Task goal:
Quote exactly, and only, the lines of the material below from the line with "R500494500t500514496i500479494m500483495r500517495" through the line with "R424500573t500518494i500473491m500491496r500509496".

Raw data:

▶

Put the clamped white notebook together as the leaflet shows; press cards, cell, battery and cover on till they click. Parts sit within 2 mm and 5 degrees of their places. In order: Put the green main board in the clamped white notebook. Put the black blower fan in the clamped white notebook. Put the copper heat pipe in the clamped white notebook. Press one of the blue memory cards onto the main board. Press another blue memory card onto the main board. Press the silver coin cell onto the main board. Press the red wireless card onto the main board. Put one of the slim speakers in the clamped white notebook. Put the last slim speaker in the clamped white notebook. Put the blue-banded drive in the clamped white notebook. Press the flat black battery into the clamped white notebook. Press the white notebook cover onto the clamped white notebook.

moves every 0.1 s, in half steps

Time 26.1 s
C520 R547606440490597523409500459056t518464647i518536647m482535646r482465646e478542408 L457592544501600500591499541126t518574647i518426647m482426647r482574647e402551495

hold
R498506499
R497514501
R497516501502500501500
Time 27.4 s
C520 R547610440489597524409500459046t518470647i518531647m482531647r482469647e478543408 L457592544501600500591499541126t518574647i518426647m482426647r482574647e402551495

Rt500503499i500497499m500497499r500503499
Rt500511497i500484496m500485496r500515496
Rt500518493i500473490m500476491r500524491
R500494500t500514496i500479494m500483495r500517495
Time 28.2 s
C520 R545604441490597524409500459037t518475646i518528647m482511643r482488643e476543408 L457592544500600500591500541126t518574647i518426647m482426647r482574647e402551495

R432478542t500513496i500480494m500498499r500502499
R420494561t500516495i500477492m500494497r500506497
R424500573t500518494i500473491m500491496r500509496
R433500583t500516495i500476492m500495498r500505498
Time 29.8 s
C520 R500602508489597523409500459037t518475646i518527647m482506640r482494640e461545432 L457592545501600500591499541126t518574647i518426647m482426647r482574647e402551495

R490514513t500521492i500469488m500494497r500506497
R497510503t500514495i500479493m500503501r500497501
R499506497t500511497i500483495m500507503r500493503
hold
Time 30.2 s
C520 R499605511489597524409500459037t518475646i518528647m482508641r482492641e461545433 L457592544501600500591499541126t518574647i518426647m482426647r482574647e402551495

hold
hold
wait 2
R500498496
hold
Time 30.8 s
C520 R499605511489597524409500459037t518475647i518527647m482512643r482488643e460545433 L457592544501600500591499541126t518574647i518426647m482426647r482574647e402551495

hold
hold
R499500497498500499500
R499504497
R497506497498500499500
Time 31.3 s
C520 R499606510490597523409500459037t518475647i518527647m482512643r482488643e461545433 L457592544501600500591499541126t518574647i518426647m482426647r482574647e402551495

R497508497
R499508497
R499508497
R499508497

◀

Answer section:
R500494500t500514496i500479494m500483495r500517495
Time 28.2 s
C520 R545604441490597524409500459037t518475646i518528647m482511643r482488643e476543408 L457592544500600500591500541126t518574647i518426647m482426647r482574647e402551495

R432478542t500513496i500480494m500498499r500502499
R420494561t500516495i500477492m500494497r500506497
R424500573t500518494i500473491m500491496r500509496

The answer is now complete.